SSL runs above TCP/IP and below high-level application protocols

The SSL protocol runs above TCP/IP and below higher-level protocols such as HTTP or IMAP. It uses TCP/IP on behalf of the higher-level protocols, and in the process allows an SSL-enabled server to authenticate itself to an SSL-enabled client, allows the client to authenticate itself to the server, and allows both machines to establish an encrypted connection. SSL provides for secure communication between client and server by allowing mutual authentication, the use of digital signatures for integrity, and encryption for privacy. The protocol is designed to support a range of choices for specific algorithms used for cryptography, digests, and signatures. This allows algorithm selection for specific servers to be made based on legal, export or other concerns, and also enables the protocol to take advantage of new algorithms. Choices are negotiated between client and server at the start of establishing a protocol session.
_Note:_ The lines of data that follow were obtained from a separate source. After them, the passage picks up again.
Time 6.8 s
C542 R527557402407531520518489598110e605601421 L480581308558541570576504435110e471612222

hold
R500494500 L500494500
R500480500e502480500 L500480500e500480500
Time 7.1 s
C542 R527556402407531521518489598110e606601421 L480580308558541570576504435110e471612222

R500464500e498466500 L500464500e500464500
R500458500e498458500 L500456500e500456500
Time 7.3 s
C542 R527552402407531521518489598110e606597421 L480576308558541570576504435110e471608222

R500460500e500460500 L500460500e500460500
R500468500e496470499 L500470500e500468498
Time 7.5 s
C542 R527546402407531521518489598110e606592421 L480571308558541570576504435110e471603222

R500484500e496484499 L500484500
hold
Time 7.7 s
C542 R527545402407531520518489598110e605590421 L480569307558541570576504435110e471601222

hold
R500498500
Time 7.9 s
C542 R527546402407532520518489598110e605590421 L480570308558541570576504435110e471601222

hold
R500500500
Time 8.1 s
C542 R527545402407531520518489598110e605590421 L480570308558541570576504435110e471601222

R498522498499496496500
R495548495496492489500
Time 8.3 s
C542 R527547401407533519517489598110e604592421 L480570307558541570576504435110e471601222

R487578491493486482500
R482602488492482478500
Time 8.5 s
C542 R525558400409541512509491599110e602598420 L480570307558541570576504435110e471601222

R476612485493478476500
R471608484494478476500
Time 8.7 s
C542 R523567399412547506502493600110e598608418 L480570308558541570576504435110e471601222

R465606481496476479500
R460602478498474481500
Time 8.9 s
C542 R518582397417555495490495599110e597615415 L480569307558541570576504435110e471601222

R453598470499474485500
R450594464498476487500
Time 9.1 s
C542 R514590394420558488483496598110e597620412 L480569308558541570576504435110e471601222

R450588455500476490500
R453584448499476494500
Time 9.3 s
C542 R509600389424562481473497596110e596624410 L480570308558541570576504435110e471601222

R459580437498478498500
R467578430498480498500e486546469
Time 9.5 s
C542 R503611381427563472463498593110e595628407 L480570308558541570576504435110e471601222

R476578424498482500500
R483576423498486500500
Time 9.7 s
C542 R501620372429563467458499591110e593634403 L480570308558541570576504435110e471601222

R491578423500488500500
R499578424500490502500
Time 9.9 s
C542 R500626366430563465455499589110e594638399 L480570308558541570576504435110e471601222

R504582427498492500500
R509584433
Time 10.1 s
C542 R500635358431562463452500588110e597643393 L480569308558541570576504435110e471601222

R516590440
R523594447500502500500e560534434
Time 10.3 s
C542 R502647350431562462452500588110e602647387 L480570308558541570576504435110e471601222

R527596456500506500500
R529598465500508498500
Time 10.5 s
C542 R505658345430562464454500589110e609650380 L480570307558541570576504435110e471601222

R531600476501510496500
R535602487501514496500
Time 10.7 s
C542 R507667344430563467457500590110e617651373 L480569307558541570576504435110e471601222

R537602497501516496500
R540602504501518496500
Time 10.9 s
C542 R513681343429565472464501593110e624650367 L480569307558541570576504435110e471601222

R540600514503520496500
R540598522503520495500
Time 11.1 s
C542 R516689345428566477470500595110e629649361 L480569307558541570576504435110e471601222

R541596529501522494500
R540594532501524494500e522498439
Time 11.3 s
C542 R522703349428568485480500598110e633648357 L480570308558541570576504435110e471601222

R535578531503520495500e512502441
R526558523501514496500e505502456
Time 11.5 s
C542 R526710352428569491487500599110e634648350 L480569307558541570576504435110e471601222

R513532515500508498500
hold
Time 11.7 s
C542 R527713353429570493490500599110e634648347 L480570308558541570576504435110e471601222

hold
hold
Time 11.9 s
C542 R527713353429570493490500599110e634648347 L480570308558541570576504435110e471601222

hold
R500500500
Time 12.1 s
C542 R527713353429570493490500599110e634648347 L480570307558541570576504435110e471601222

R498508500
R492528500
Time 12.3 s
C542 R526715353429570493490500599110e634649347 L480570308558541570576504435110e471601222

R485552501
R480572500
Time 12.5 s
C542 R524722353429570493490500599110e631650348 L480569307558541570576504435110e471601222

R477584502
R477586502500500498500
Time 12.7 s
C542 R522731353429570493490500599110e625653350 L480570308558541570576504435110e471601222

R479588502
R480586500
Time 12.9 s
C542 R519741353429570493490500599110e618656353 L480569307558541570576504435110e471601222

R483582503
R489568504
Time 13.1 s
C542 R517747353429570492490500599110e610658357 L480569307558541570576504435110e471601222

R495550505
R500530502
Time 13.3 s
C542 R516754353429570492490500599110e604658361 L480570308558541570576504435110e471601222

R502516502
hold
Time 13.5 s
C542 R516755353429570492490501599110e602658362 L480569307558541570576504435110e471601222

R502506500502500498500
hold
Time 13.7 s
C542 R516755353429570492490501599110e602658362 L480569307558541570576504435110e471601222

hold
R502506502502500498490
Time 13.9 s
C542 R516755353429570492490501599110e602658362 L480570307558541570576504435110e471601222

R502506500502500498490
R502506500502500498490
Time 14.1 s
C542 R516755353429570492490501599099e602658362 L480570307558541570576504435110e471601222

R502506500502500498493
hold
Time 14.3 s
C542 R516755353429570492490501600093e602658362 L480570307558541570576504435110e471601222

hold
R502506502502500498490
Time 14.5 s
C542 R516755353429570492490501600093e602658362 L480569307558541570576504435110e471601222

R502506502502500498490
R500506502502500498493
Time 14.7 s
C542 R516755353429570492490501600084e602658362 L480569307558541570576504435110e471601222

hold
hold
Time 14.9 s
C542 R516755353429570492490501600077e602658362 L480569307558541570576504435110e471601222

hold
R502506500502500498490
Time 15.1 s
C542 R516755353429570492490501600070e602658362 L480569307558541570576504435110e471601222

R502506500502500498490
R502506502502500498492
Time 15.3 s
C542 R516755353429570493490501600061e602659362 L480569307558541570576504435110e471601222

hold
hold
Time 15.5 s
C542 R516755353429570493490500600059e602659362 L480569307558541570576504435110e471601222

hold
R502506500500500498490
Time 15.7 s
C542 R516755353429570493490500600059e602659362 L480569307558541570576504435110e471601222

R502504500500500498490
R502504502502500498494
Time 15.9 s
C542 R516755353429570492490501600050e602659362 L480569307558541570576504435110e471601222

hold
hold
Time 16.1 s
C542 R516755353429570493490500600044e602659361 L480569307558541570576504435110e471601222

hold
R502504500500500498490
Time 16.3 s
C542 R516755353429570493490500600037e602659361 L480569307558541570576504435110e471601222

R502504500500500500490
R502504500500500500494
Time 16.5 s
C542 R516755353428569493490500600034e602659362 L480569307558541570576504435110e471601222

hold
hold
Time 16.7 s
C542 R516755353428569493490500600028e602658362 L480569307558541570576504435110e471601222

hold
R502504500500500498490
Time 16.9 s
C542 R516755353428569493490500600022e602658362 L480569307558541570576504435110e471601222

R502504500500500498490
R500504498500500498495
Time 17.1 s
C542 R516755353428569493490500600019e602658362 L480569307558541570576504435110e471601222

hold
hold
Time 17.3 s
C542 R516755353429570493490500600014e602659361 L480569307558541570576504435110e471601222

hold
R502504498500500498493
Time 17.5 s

SSL is used to protect many different types of sensitive data. The most familiar is the on-line store ("abcxyz.com"), which uses SSL to protect their customers' credit-card numbers. On-line banks, bill-payment services and stockbrokers use SSL to protect their customer's account passwords and trading information. SSL is also used to protect data in B2B networks, secure ftp and telnet, and many other uses.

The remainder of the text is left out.